Shipley Energy
- Type: Private
- Industry: Home heating, natural gas
- Founded: 1929
- Founder: Bill Shipley III
- Headquarters: York, Pennsylvania, U.S.
- Key people: William Shipley III, CEO 2012–2016 Chairman (incumbent) David Gruno, CEO Richard Beamesderfer, CFO
- Products: Heating oil, natural gas, propane
- Website: www.shipleyenergy.com

= Shipley Energy =

American energy company

Shipley Energy is a heating and cooling company headquartered in York, Pennsylvania. It provides energy to residential and commercial customers, in the Mid-Atlantic region of the United States, in the form of heating oil, propane, natural gas and electricity for residential customers, as well as kerosene, biodiesel and fuel oil to commercial customers, for buildings, machinery and fleets.

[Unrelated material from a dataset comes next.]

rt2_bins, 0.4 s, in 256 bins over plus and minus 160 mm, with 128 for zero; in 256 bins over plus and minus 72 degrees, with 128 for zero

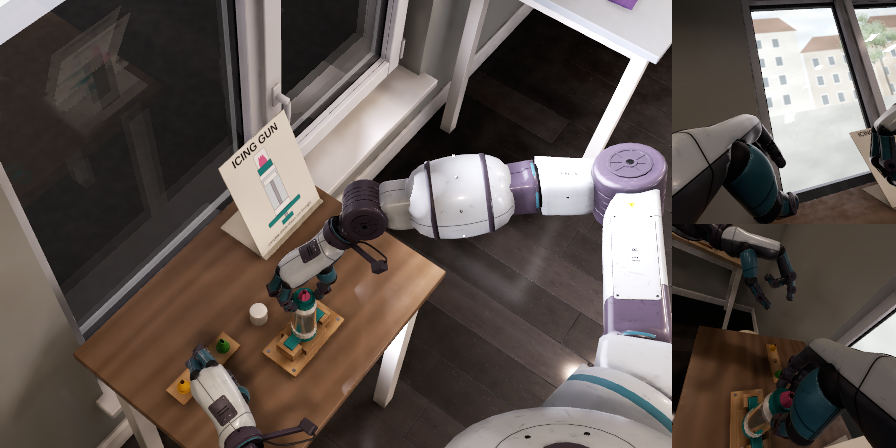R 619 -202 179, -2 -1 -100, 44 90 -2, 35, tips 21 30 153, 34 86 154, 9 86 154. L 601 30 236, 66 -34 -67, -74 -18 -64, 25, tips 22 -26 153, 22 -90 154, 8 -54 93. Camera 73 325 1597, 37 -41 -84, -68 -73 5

The company also installs and services heating and cooling equipment, for both residential and commercial customers.

== Services offered ==

=== Residential services ===
Residential services offered:
- Electricity supply
- Natural gas
- Propane heating
- Oil heating
- HVAC services
- Cooling electricity installations

=== Commercial services ===
Commercial services offered:
- Energy fleet
- Fueling service
- Wholesale fuels
- Equipment transport trucking

==Shipley Group==
Shipley Energy is a company of the Shipley Group. Other companies in the group:

- Shipley Fuels Marketing, is the wholesale fuel sister company of Shipley Energy. It offers fuel from most major refiners serving the Mid Atlantic Region, including biodiesel and bio-heating oil, heating oil, kerosene, diesel, NRLM and gasoline, both branded and unbranded. Services include: inventory monitoring, daily quoting, pump and gravity off-loading, and delivery.
- Seth Energy, a Shipley Energy Company, provides HVAC services, heating oil, and propane to Lancaster and Chester counties, Pennsylvania.
- Tom’s Stores and Travel Centers, are a chain of gas station and convenience stores based in York, Pennsylvania. The company currently has eight locations in central Pennsylvania.
- Solar Secured Solutions, provides a solar run security system, for protecting trailers and other portable property, including explosives, and also offers the FuelQue product, a fuel monitoring system.

Shipley Energy also owns and operates three franchises of the Atlanta-based Arby's Restaurants chain, in conjunction with Tom’s Travel Centers.